A corpus of vector-embedded text documents has some empirical distribution. Given two corpora, we want to calculate a single metric of distance (e.g., Mauve, Frechet Inception) between them. We describe an abstract quality, called `distributionality', of such metrics. A non-distributional metric tends to use very local measurements, or uses global measurements in a way that does not fully reflect the distributions' true distance. For example, if individual pairwise nearest-neighbor distances are low, it may judge the two corpora to have low distance, even if their two distributions are in fact far from each other. A more distributional metric will, in contrast, better capture the distributions' overall distance. We quantify this quality by constructing a Known-Similarity Corpora set from two paraphrase corpora and calculating the distance between paired corpora from it. The distances' trend shape as set element separation increases should quantify the distributionality of the metric. We propose that Average Hausdorff Distance and energy distance between corpora are representative examples of non-distributional and distributional distance metrics, to which other metrics can be compared, to evaluate how distributional they are.
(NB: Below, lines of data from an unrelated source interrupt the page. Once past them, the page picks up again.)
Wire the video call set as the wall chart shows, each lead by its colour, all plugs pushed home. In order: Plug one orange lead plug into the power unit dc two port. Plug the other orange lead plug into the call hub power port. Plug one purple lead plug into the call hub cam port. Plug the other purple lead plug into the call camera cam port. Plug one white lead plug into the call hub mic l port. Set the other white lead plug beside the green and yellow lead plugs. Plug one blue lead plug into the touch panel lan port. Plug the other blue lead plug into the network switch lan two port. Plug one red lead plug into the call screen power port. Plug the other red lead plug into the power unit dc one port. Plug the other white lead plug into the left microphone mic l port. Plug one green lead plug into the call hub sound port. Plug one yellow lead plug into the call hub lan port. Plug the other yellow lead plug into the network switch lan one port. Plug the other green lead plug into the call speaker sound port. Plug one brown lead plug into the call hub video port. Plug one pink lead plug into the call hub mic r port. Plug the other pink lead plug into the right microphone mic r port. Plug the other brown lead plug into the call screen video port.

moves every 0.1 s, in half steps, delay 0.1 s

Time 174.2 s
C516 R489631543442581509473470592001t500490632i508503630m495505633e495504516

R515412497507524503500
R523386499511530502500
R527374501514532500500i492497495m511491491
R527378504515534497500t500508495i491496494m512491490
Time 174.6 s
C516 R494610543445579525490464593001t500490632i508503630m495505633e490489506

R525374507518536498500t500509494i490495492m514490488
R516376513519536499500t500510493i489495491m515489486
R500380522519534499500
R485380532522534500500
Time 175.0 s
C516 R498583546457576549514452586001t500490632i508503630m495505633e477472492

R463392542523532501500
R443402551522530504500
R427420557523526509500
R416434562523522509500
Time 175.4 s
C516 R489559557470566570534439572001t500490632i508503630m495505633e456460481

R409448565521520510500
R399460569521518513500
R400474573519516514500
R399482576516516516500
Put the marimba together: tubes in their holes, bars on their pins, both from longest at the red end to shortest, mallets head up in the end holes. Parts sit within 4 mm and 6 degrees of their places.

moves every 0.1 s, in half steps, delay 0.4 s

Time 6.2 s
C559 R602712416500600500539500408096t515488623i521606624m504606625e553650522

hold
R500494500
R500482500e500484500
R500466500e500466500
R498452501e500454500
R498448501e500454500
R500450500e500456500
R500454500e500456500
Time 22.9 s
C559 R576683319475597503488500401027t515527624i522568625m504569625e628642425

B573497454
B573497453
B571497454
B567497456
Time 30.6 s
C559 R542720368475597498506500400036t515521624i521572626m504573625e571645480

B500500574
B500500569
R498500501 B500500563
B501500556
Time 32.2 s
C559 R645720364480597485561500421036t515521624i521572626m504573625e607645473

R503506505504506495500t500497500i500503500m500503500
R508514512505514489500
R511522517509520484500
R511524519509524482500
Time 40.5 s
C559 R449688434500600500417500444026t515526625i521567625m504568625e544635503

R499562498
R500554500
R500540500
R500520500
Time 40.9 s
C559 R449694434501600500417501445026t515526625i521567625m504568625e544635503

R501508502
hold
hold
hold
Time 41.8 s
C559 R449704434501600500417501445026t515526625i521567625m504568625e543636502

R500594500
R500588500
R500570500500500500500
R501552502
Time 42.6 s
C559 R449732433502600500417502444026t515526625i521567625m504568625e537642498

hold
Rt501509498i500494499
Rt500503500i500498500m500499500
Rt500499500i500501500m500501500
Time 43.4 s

翻译：由向量嵌入的文本文档组成的语料库具有某种经验分布。给定两个语料库，我们想计算它们之间的单一距离度量（例如 Mauve、Frechet Inception）。我们描述了一种称为“分布性”的抽象性质，它属于这类度量。非分布性度量倾向于使用非常局部的测量，或者以一种不能完全反映分布真实距离的方式使用全局测量。例如，如果个体成对的最近邻距离较低，它可能判定两个语料库的距离较低，即使它们的两个分布实际上相距甚远。相比之下，更具分布性的度量能够更好地捕捉分布的整体距离。我们通过从两个释义语料库构建一个已知相似性语料库集，并计算其中配对语料库之间的距离来量化这一性质。随着集合元素间距增加，距离的趋势形状应能量化度量的分布性。我们提出，平均豪斯多夫距离和能量距离分别是非分布性和分布性距离度量的代表性示例，其他度量可与之比较，以评估它们的分布程度。